Les voyageurs peuvent ainsi croiser les traces de cette histoire dans l’espace public russe contemporain, de Saint-Pétersbourg à Vladivostok. Pour comprendre l’histoire des régions russes à l’époque soviétique au-delà de Moscou, le panorama régional proposé par Gazeta France-Oural complète utilement cette chronologie nationale par un éclairage local sur l’organisation territoriale soviétique.
Questions fréquentes
L'Union des Républiques socialistes soviétiques a été officiellement créée le 30 décembre 1922, lorsque quatre républiques fondatrices (Russie, Ukraine, Biélorussie et Transcaucasie) ont signé le traité d'union, cinq ans après la révolution bolchevique d'octobre 1917.
L'URSS s'est dissoute le 25 décembre 1991, quand Mikhaïl Gorbatchev a démissionné de la présidence et que le drapeau soviétique a été descendu du Kremlin. La dissolution fait suite aux accords de Belovej du 8 décembre 1991, signés après l'échec du putsch d'août 1991, et résulte de la crise économique, des réformes de la perestroïka et de la montée des nationalismes dans les républiques.
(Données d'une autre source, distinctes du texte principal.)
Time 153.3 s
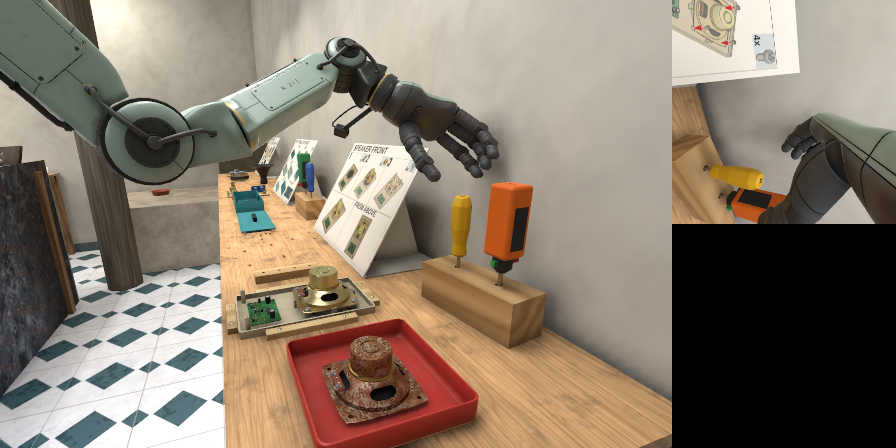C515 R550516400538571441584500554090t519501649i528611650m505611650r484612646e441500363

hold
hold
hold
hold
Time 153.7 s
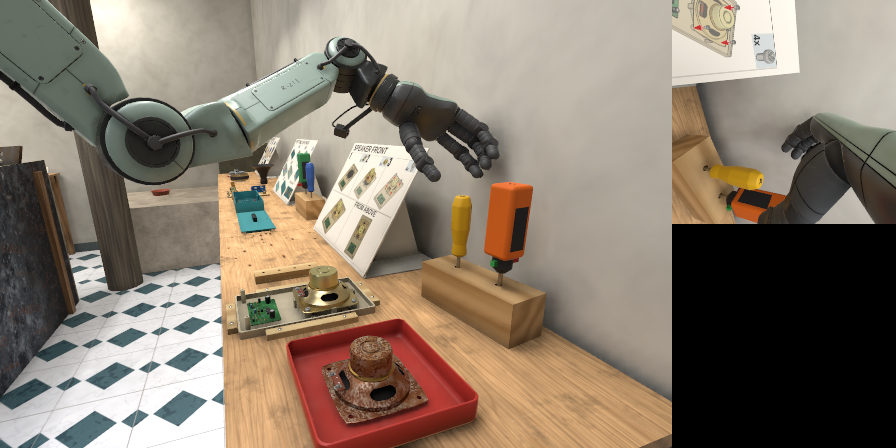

Entre 1936 et 1938, environ 700 000 citoyens soviétiques ont été exécutés et plus de 1,5 million de personnes arrêtées lors de la Grande Terreur orchestrée par Staline et le NKVD. Les purges ont également décimé l'encadrement de l'Armée rouge, avec 35 000 officiers exécutés ou emprisonnés.
L'URSS a perdu environ 27 millions de personnes pendant la Grande Guerre patriotique (1941-1945), militaires et civils confondus, soit la perte la plus lourde de tous les pays belligérants. La bataille de Stalingrad seule a fait plus de 2 millions de victimes entre 1942 et 1943.
La perestroïka (restructuration économique) et la glasnost (transparence de l'information) sont les deux réformes lancées par Mikhaïl Gorbatchev à partir de 1985 pour moderniser l'URSS. Elles ont permis l'ouverture des archives sur les crimes staliniens, les premières élections semi-libres en 1989, mais ont aussi libéré des tensions nationalistes que le pouvoir central n'a plus pu contenir, menant à la chute du régime en 1991.
De nombreux monuments et musées soviétiques sont accessibles aux voyageurs : le mausolée de Lénine sur la place Rouge à Moscou, le musée de la Cosmonautique, le mémorial de Mamayev Kurgan à Volgograd, les stations de métro moscovites construites dans les années 1930-1960, ainsi que l'architecture stalinienne et les immeubles khrouchtchevki visibles dans la plupart des grandes villes russes.